Presenting next week's key text: Next Monday, we'll continue our examination of what we've called the "culture of incoherence." This award-winning course of study will be unfolding months.
Next week, we plan to move to Nova's recent hour-long broadcast, Inside Einstein's Mind. You can watch the program here.
The Nova program aired last November. It was timed to coincide with the hundredth anniversary of the general theory of relativity.
Whatever that is!
Nova is reputed to be one of our brightest news orgs. Was Nova able to make Einstein easy? How about slightly intelligible?

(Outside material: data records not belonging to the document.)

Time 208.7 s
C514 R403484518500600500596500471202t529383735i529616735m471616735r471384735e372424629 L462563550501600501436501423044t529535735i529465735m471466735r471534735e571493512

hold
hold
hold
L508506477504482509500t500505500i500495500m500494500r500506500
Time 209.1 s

Why not take the Nova challenge? Starting next Monday, we'll be reviewing a standard part of Einstein-made-easy material. As presented by Nova, it involves the man who's standing on the railroad platform and the lady who's passing by on the fast-moving train.
Complete with two lightning strikes!
Nova's imaginary situation is taken from Chapter 9 of Einstein's 1916 book for general readers, Relativity: The Special and the General Theory.

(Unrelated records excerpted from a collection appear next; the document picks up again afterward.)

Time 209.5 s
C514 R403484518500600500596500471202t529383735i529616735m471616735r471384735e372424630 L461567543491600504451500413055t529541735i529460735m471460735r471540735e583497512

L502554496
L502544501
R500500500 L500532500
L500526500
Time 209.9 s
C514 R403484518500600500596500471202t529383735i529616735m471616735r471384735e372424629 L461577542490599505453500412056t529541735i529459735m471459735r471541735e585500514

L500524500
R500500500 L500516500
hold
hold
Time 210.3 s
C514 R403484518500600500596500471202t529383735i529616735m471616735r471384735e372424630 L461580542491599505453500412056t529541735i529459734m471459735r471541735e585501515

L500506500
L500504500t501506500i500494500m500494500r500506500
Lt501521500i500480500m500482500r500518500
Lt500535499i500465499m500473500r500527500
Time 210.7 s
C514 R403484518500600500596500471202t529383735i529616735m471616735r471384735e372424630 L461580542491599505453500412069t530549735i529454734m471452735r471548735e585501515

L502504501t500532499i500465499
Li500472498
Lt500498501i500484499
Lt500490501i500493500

To read Einstein's book, you can just click here. Nova's treatment of the topic can be found roughly eleven minutes into its recent program.

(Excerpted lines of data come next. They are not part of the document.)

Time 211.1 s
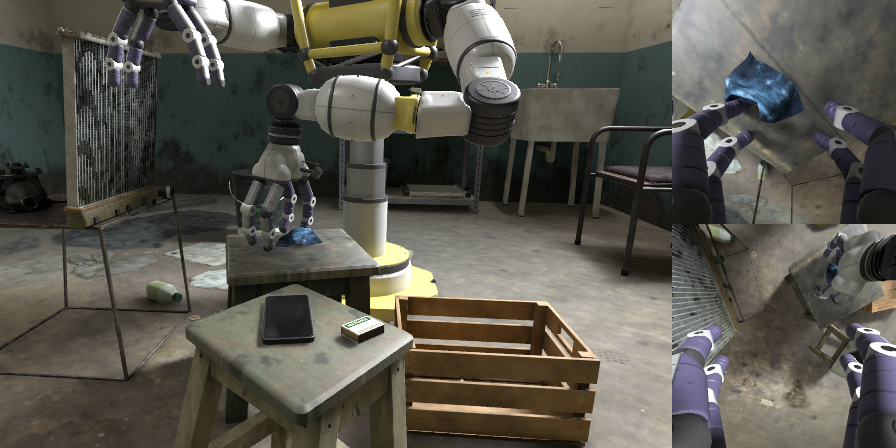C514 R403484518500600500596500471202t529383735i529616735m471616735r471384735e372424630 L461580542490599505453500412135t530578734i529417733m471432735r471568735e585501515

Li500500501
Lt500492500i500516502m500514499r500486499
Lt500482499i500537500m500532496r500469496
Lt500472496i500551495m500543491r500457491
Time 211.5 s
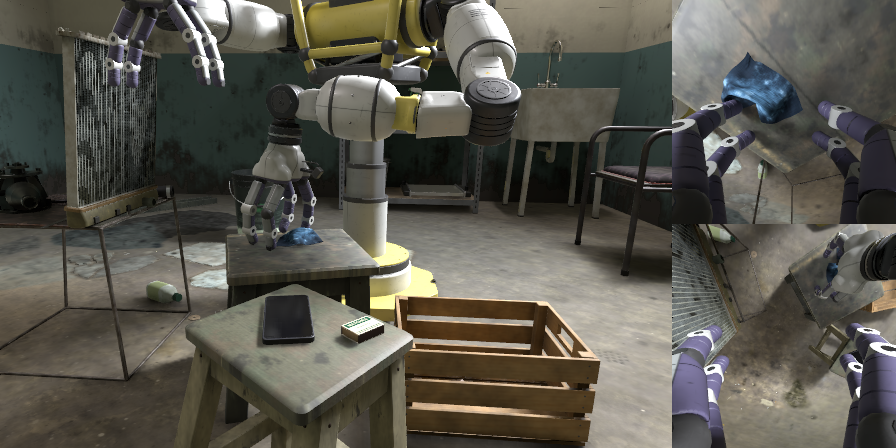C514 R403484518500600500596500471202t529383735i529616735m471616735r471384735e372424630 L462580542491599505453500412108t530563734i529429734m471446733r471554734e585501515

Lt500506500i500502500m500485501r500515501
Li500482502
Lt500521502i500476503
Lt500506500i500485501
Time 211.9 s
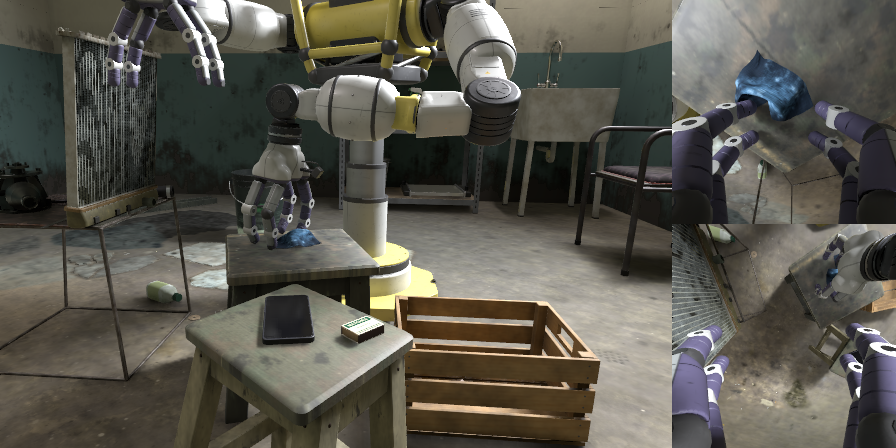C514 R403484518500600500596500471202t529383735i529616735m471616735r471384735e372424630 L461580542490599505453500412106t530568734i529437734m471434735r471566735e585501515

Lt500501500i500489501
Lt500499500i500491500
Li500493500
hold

Do you understand what Nova said about the man on the platform and the lady on the fast-moving train? Next week, we expect to suggest that no, you do not.
For your perusal, here's the relevant text. We're starting at 8:55 of the Nova broadcast:
PROFESSOR SCHAFFER: Einstein's world in 1905 was dominated by two kinds of physics. One was about 200 years old, founded by Isaac Newton, British natural philosopher.The highlighted statement, along with its earlier highlighted kissin' cousin, is said to have "mind-blowing significance."
For Newton, all there is in the world is matter, moving.
NARRATOR: Newton showed that the motion of falling apples and orbiting planets are governed by the same force—gravity.
His equations are so effective, we still use them today to send probes to the farthest reaches of the solar system.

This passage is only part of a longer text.